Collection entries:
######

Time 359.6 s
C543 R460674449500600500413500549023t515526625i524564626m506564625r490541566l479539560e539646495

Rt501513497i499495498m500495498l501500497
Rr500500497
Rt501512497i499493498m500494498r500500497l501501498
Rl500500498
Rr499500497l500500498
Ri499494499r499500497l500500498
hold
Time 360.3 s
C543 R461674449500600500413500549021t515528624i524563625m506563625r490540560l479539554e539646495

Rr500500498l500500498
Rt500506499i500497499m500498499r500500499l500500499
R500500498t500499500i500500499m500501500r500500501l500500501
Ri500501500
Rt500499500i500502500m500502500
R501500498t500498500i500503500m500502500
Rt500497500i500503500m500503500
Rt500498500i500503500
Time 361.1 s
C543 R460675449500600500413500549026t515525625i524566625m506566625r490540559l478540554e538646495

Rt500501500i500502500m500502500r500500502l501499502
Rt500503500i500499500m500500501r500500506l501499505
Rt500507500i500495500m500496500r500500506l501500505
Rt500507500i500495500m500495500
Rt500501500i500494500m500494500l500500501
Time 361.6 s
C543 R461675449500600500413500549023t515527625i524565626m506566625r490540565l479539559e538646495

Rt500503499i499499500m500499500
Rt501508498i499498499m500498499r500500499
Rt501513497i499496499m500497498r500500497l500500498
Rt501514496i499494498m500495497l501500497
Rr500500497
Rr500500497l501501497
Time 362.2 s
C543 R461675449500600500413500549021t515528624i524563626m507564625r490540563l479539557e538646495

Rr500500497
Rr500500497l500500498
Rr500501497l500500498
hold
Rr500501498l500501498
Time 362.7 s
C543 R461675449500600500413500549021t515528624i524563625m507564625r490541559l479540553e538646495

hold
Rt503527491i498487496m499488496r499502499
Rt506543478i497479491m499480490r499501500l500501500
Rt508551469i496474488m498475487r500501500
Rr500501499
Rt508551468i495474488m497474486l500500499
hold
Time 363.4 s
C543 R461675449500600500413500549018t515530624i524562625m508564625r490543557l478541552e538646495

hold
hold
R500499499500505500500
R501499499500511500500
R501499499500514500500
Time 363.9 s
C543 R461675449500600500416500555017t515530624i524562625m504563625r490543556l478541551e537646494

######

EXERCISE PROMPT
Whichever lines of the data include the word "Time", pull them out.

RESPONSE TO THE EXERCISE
Time 359.6 s
Time 360.3 s
Time 361.1 s
Time 361.6 s
Time 362.2 s
Time 362.7 s
Time 363.4 s
Time 363.9 s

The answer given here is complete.